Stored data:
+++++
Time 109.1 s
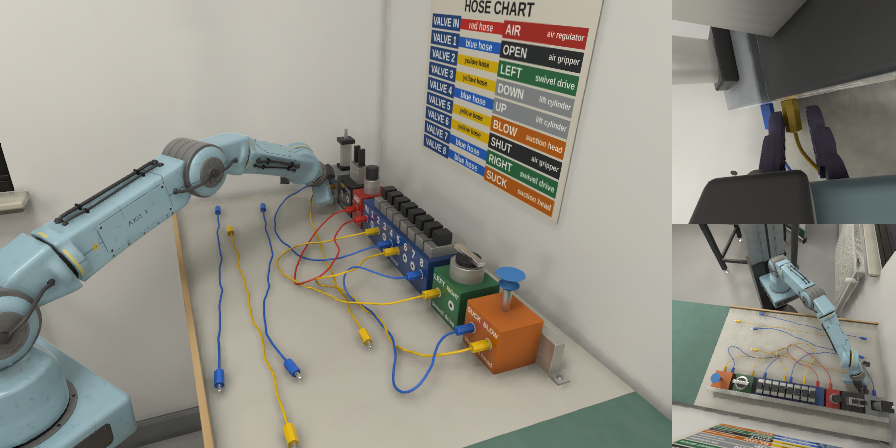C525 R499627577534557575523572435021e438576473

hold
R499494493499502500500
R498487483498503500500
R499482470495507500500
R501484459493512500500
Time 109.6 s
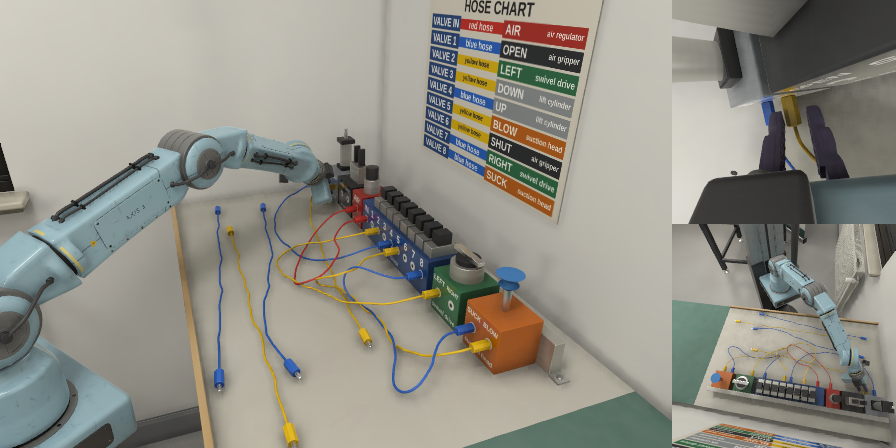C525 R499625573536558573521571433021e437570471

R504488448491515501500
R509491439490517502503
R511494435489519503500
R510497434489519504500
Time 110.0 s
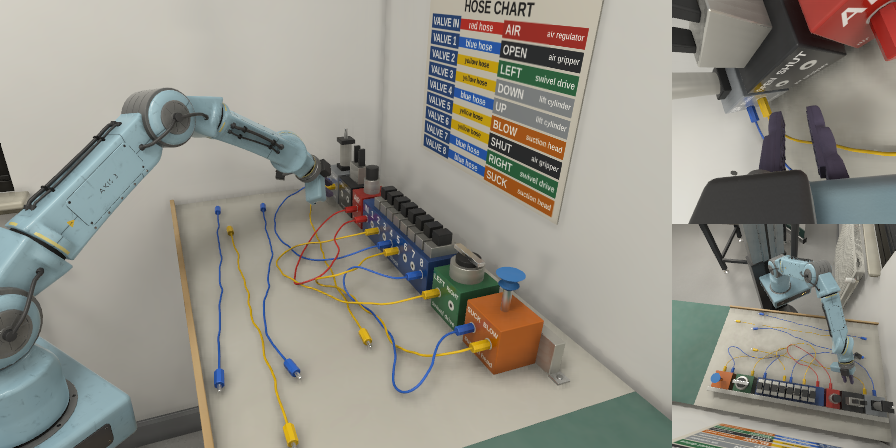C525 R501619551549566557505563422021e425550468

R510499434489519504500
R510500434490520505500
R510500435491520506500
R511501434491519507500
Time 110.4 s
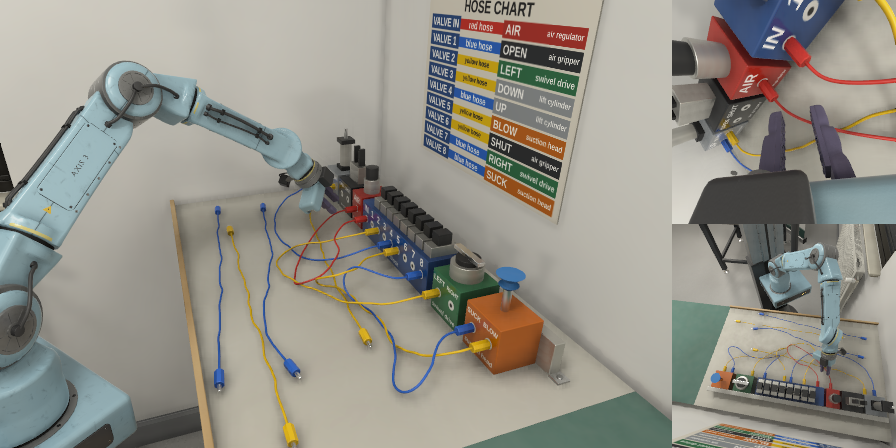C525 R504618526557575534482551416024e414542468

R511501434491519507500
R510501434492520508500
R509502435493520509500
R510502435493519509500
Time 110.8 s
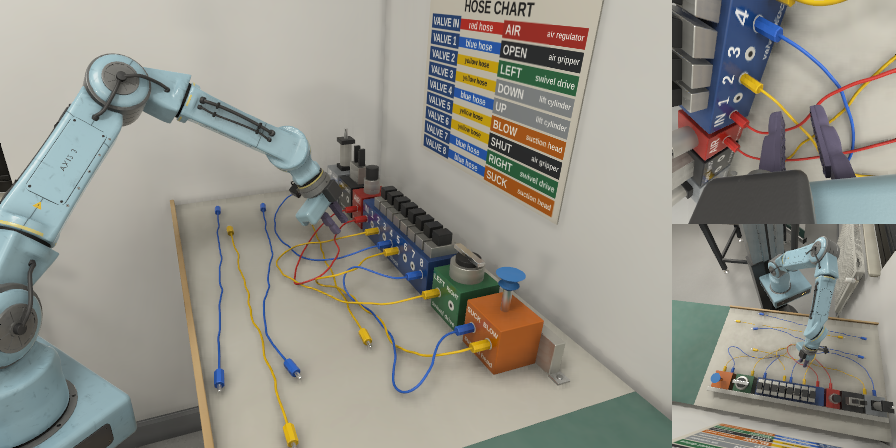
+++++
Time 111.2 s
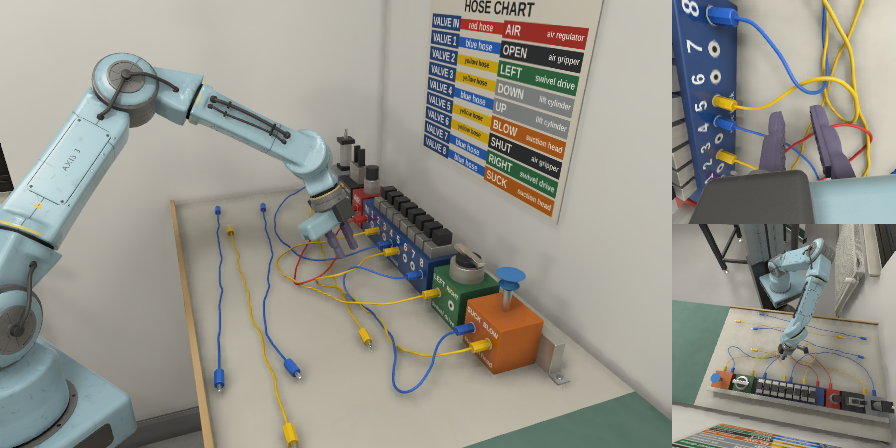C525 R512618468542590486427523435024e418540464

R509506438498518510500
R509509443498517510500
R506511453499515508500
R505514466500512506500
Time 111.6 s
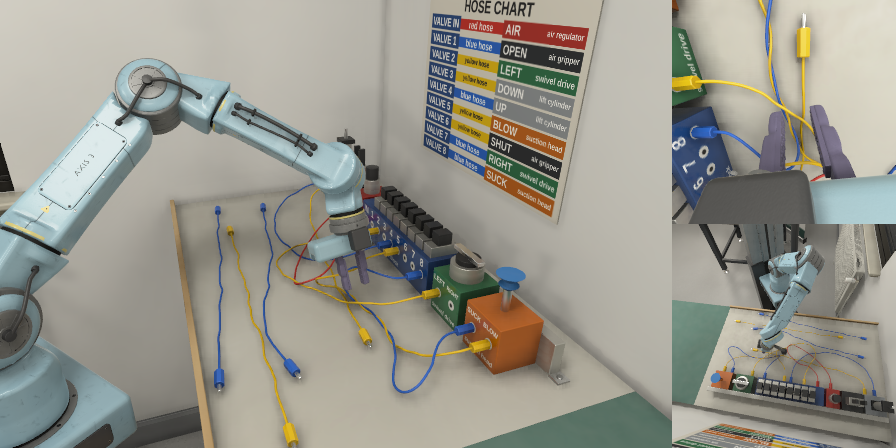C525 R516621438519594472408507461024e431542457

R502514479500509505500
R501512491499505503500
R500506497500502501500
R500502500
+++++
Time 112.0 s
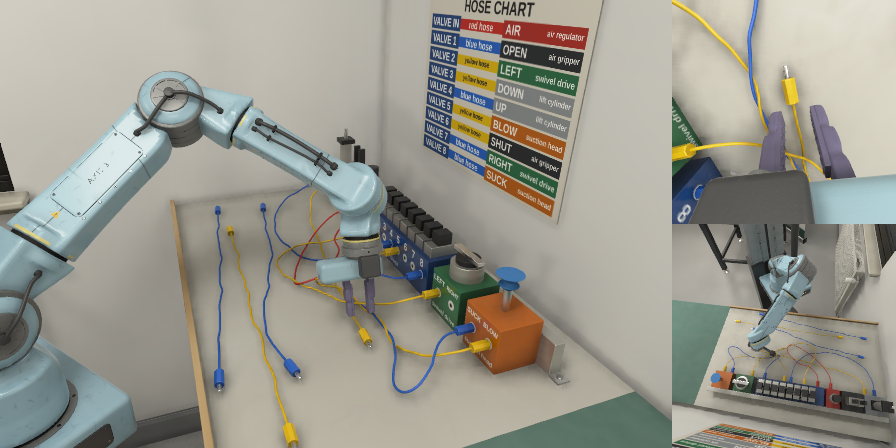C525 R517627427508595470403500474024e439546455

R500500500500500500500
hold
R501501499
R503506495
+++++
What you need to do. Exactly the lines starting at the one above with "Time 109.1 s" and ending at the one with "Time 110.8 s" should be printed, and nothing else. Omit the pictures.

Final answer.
Time 109.1 s
C525 R499627577534557575523572435021e438576473

hold
R499494493499502500500
R498487483498503500500
R499482470495507500500
R501484459493512500500
Time 109.6 s
C525 R499625573536558573521571433021e437570471

R504488448491515501500
R509491439490517502503
R511494435489519503500
R510497434489519504500
Time 110.0 s
C525 R501619551549566557505563422021e425550468

R510499434489519504500
R510500434490520505500
R510500435491520506500
R511501434491519507500
Time 110.4 s
C525 R504618526557575534482551416024e414542468

R511501434491519507500
R510501434492520508500
R509502435493520509500
R510502435493519509500
Time 110.8 s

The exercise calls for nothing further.